- Despite Thursday’s stock market plunge, non-traditional and traditional hedges like yellow as well as bitcoin were not immune from the sell off.
- Technology stocks led a steep sell-off of the sector, with the Nasdaq 100 index down as much as 5.5 % in Thursday afternoon trades.
- Gold traded down as much as one %, while bitcoin fell 6 % on Thursday.
- Typically, investors appear to these non-traditional assets to offer shelter during stock market sell-offs.
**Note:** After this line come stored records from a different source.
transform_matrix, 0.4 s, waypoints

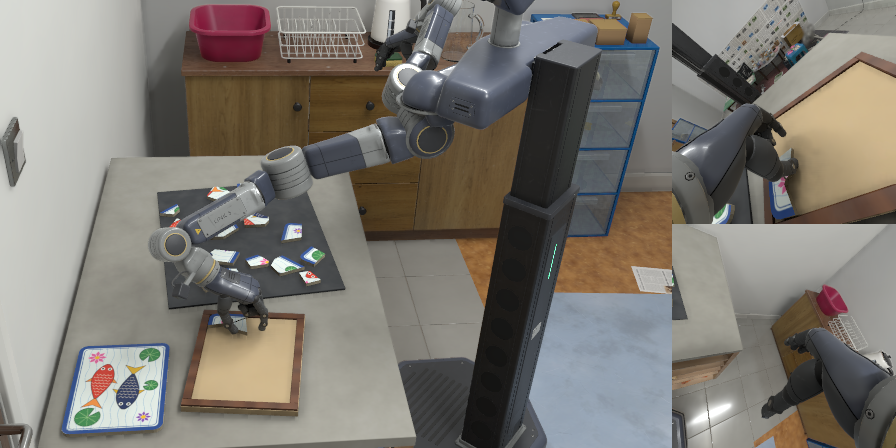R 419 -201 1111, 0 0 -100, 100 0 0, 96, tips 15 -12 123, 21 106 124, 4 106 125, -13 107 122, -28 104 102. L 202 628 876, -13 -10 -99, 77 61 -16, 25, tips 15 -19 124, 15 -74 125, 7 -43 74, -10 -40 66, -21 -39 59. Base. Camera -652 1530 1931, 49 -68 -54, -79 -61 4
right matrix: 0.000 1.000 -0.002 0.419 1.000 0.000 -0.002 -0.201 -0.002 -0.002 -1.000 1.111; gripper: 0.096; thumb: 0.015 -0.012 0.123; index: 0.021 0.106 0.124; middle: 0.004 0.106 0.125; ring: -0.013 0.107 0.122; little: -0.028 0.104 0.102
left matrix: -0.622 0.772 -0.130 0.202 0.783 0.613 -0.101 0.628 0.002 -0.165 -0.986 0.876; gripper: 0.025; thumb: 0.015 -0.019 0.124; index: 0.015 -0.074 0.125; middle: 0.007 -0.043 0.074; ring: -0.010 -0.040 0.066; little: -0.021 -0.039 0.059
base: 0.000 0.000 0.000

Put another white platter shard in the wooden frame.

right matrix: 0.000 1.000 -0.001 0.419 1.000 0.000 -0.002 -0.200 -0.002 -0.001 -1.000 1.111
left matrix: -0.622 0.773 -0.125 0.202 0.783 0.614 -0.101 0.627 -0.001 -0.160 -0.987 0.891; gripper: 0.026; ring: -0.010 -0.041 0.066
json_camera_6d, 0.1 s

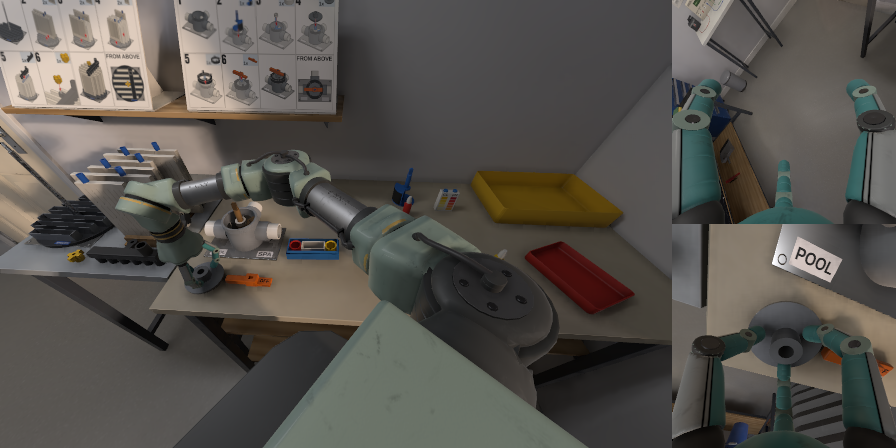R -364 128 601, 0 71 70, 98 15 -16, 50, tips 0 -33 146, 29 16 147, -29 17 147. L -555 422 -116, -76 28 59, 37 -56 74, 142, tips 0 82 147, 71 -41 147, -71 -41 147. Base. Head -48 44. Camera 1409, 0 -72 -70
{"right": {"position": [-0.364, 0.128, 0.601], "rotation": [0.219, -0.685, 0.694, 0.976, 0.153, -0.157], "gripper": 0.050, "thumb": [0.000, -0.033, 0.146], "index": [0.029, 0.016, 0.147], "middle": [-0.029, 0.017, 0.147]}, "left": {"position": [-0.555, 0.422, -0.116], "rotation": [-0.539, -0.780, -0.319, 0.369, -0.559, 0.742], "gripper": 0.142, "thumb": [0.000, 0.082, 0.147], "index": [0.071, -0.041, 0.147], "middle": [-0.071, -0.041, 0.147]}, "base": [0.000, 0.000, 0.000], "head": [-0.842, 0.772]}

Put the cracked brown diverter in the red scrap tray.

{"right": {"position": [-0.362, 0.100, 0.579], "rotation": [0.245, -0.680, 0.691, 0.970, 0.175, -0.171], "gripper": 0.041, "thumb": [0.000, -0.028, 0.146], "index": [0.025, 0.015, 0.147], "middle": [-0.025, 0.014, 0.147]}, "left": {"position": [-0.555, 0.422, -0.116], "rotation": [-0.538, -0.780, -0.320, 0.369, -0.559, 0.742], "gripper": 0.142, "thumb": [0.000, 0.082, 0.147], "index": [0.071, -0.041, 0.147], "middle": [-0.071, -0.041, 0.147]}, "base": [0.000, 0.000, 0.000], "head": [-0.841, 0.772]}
Engineering stocks led the market decline, with the Nasdaq hundred index down pretty much as 6 %. Mega-cap tech winners as Apple, Amazon, and Microsoft fell 8 %, seven %, along with six % respectively.
Meanwhile, the S&P 500 fell almost as 4 %, while the Dow Jones industrial average fell over 1,000 points for a loss of 3 %.
The high technology driven sell-off in the stock market spread to non-traditional and traditional collection hedges as bitcoin and orange.
The two gold and bitcoin have just recently been bid in place by investors worried about the expanding balance sheet of the US Fed and its recent policy overhaul that will probably lead to increased levels of inflation.
Very last month, gold touched all-time highs at $US2,089 an ounce, while bitcoin arrive at a multi-year high of $US12,473.
But that historical correlation didn’t play out on Thursday.
A traditional asset class that did offer protection to investors from Thursday’s advertise sell-off was bonds. The Bloomberg Barclay’s US Aggregate Bond Index traded up pretty much as 0.20 %.
For all the conversation with Wall Street analysts that the popular 60-40 investment portfolio that balances stocks & bonds is “dead,” it’s alive and well today.